BookmarkSubscribeRSS Feed
nabudayeh
Calcite | Level 5

Hello,

 

I am a new SAS user, and I apologize if this question has been asked before but I couldn't find any information on this in the forums. What I am trying to do is import an Excel Sheet that will have a table with customer information on them. I would then like to get all the possible combinations of customers that are possible within the parameters. For example, if I wanted to get all possible combinations of cumstomers that, when added together, don't surpass the $40,000 loss mark, how would I get the combinations of the following:

 

C1     $20,000       MA        Male    

C2     $5,000         NH      Female    

C3     $23,000       ME       Male    

C4     $12000         RI      Male    

C5     $1,500         MA        Female    

 

Is it possible to get all the combinations of customers where row 2 <= $40,000? Also, if in the future I would want to use other parameters like years of age, how would I be able to include that in my model?

 

Thank you,

 

Nimer

 

10 REPLIES 10
ballardw
Super User

Before going into actually generating combinations it may be time to ask HOW the result will be used?

 

Second is how many (assumed ) unique customers are there ? Note that very moderate numbers of customers lead t

 

Can you provide a little more input data and what you would expect for the output? This may be in perview of SAS/IML.

nabudayeh
Calcite | Level 5

We are trying to group these customers in "batches", so I am just trying to see how many combinations there are, and then optimize the combinations by using different parameters for the data (age, state, etc). I guess it is comparable to an optimal lineup in Draftkings. Once you have all the possible combinations of players that dont exceed the salary given, then you would rank the other fields on importance level to attempt to find your "optimal lineup" (sorry for the unnecessary Draftkings reference haha).

 

So at the end of the day, my output would a list of all possible combination of customer names given that column B does not exceed a total number. Then hopefully after that I can look at the other fields and find the most ideal method of batching.

 

Hope this provides a bit more insight on what I am trying to accomplish.

ballardw
Super User

How many customers are you concerned with? 10, 100, 1000 10000 or more? If you are considering combinations of 5 customers from 100 you start with 75,287,520 combinations to calculate totals for. If you have 1000 customers then you are looking at 8.25E12 combinations. And since you would be looking a combinations of 2, 3, 4, and possibly more than 5 then you would be looking at multiple passes of similar magnitude through your data. Might take awhile. There maybe some help in the SAS/OR module but I don't have access to that.

 

It sounds like you may be looking to do some sort of cluster assignment, i.e. group by similar characteristics. Proc Fastclus might give you a better start if that is what you are doing.

nabudayeh
Calcite | Level 5

Id say there will probably be around 150 customers. I was trying to do it in Excel with a sample of the data but unfortunately it was too much data to crunch. Ideally all I would need is to calculate all the possibel combinations on column A and then I would include some If Statements in my analysis to find the optimal solution. I was told I would be able to do this in SAS, so sorry if I made it seem like there were 1000s of customers.

ballardw
Super User

The issue is really how many records to you want to process? Excel would fail pretty early as it will not support the number of rows or columns you were attempting to deal with as mentioned above.

 

SAS can do it but your basic approach is going to generate files that take up Gbytes of space and probably require passes through the data that will be likley be measured in closer to hours than in minutes.

 

You say that you are "trying to group these customers in batches". Do you mean that the customers are similar? Then looking at clustering procedures might be more effecient.

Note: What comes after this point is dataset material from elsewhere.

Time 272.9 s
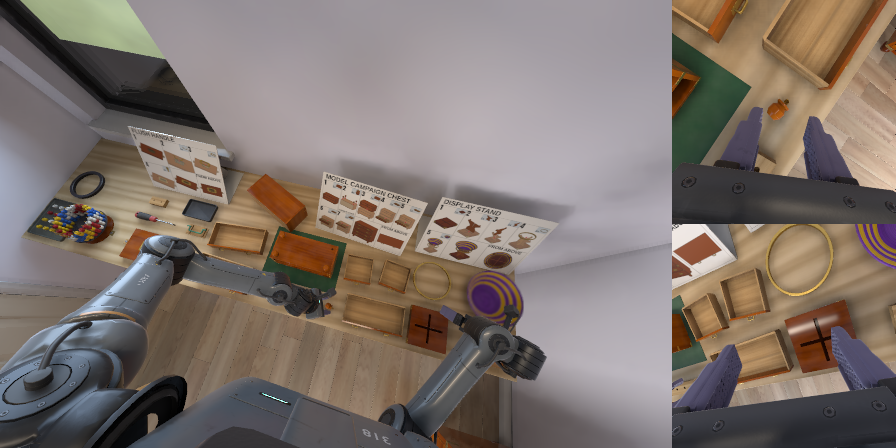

Or just looking at the value and partitioning on a single value. I am not sure why you would want to create a group based on a sum of a variable. Supposed I have one customer with a value of $100000 and 20 customers with a value of $5000. I am not sure what I would gain by treating the two as "groups". Something like this:

Proc Rank data=have out=want groups=10;

   var value;

   ranks valuerank;

run;

will assign a group value of 0 to 9 in the valuerank variable and each group will contain about 10% of the records.

 

 

If you want to create an arbitrary number of groups based on the range of values of a single variable look at Proc Rank with the groups option.

 

Here's an idea: Take a subset of 10 records and show us what you think you want for those 10 records and some idea of what you will do next

nabudayeh
Calcite | Level 5

I will give you an example based on what I am trying to model the my project as, using fantasy football as my example because I think I would be able to explain it better (Sorry if this is not what you were expecting as an example).

 

So in fantasy football you have $50,000 salary cap every week, you have to choose 7 players and each player is assigned a salary based on how he is projected to perform during the week. So the first step would be figure out the combination of players for each position that would reach to that $50,000 salary cap or under. Obviously I only want to choose 1 or 2 optimal lineups, but I my output is giving me thousands of rows as an output, so there is where I can start filtering my other rows as input. I could decide I want to filter by the highest total aggreggate fantasy points from last week, or filter out by the opponent they are playing next week. So that would reduce my total number of combinations from thousands to maybe hundreds. And then just keep applying filters on the data to try to reach my "optimal lineup" i guess. So I guess the first step would be having a formula that would create all those possible lineups that are <= $50,000 on salary.

ballardw
Super User

I suggest at this point either investing in SAS/OR, which I believe has some tools for this sort of optimization or make sure you have lots of Gbyte of data storage and prepare to wait hours at each step of the process.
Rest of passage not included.